Psychoeducation of the subject’s immediate environment is also helpful, in order to help establish limits on behaviour and to have a greater capacity to cope with the situation.

Pharmacological treatments?

At the pharmacological level there is no specific treatment for antisocial personality disorder . This is due, among other things, to the fact that the behavioural patterns associated with this condition are so entrenched in the person’s daily life that an approach based on the reductionism of acting on certain brain circuits only encompasses the full extent of this phenomenon. After all, part of the disorder is also in the way the person establishes relationships with others, and these relationships reinforce this type of maladaptive behaviour because of their expectations.

However, it may help to give substances that keep the mood stable, such as some antidepressants (SSRIs are often used). Of course, this doesn’t solve the whole problem, but it can be a supplement.
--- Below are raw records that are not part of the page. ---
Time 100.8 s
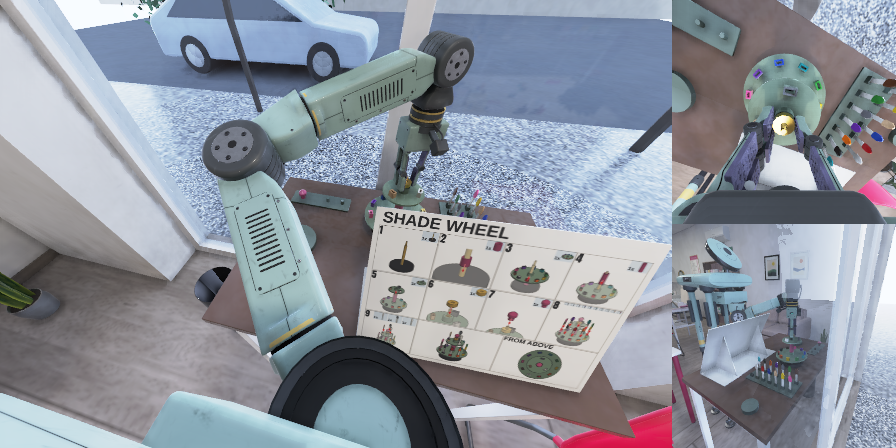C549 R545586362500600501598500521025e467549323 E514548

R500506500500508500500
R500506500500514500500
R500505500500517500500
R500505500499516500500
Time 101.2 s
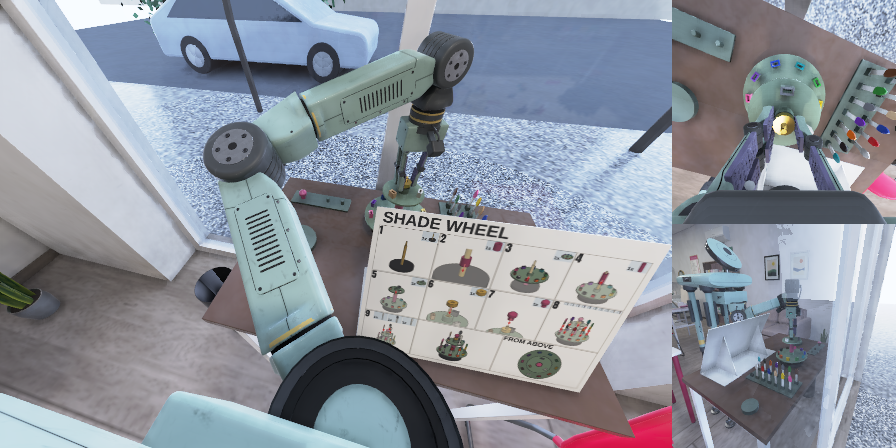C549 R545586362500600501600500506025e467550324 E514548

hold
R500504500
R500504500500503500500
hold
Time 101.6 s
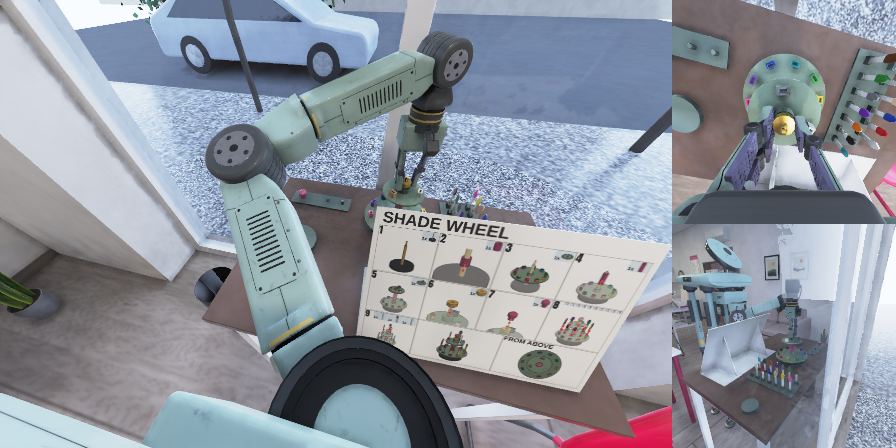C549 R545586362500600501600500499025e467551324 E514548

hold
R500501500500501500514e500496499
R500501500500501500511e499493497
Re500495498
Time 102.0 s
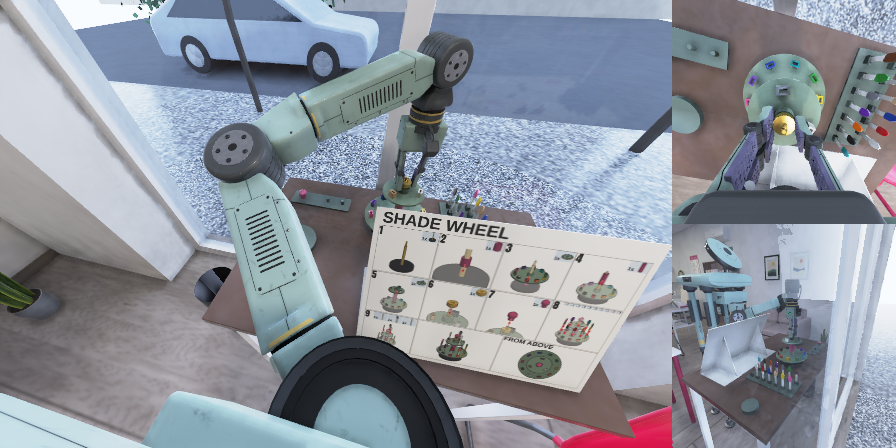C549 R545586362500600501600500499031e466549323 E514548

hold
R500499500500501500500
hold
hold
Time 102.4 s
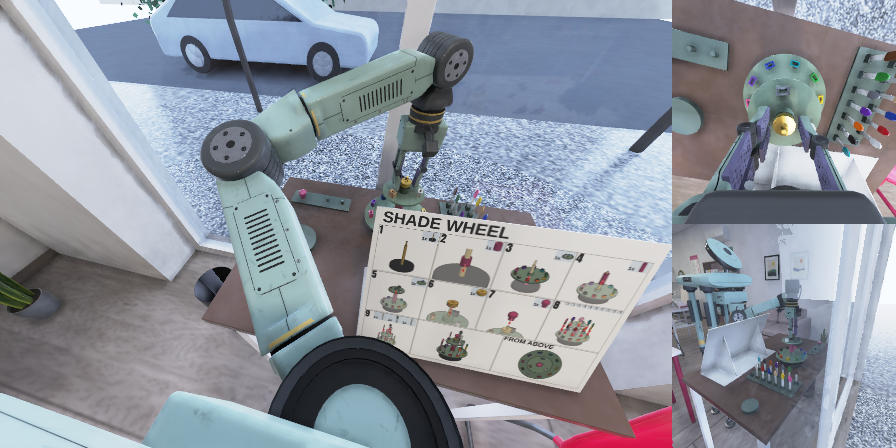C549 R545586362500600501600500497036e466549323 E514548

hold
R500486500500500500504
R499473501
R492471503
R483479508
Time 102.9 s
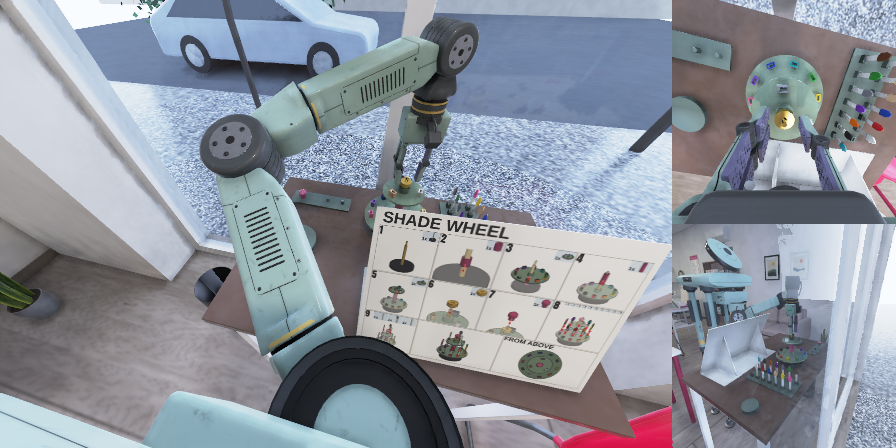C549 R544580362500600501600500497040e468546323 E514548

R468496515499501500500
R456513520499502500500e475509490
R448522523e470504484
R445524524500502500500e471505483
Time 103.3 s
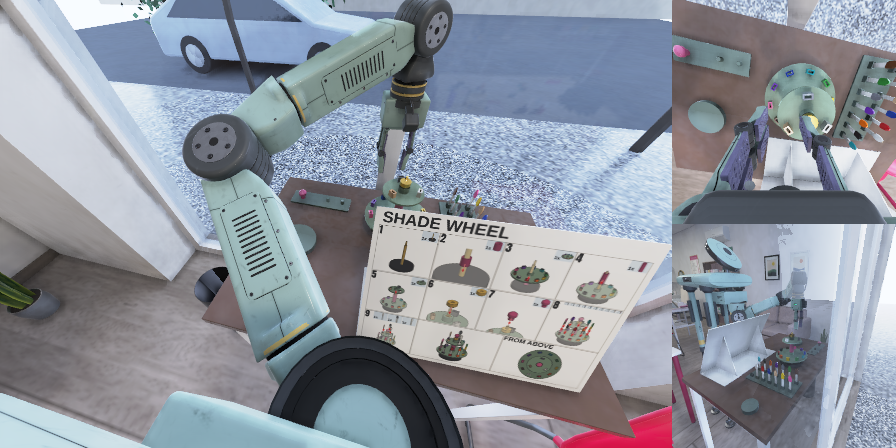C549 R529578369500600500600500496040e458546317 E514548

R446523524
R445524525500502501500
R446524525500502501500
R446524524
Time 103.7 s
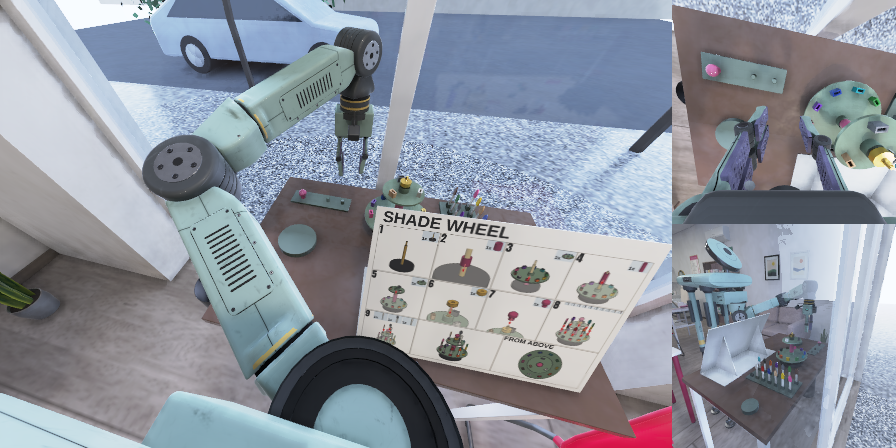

However, it should be borne in mind that this type of disorder is often associated with the consumption of psychoactive substances, and it is not uncommon for addictions to appear.

Bibliographic references:

  • American Psychiatric Association. (2013). Diagnostic and statistical manual of mental disorders. Fifth edition. DSM-V. Masson, Barcelona.
  • Davidson, K.M. & Tyrer, P. (1996). Cognitive therapy for antisocial and borderline personality disorders. Single case study series. British Journal of Clinical Psychology, 35 (3), 413-429.
  • Quiroga, E. & Errasti, J. (2001). Effective psychological treatments for personality disorders. Psicothema, Vol. 13, no. 3, pp. 393-406. University of Almería and University of Oviedo.
  • Santos, J.L. ; García, L.I. ; Calderón, M.A. ; Sanz, L.J.; de los Ríos, P.; Izquierdo, S.; Román, P.; Hernangómez, L.; Navas, E.; Ladrón, A and Álvarez-Cienfuegos, L. (2012). Clinical Psychology. Manual CEDE de Preparación PIR, 02. CEDE. Madrid.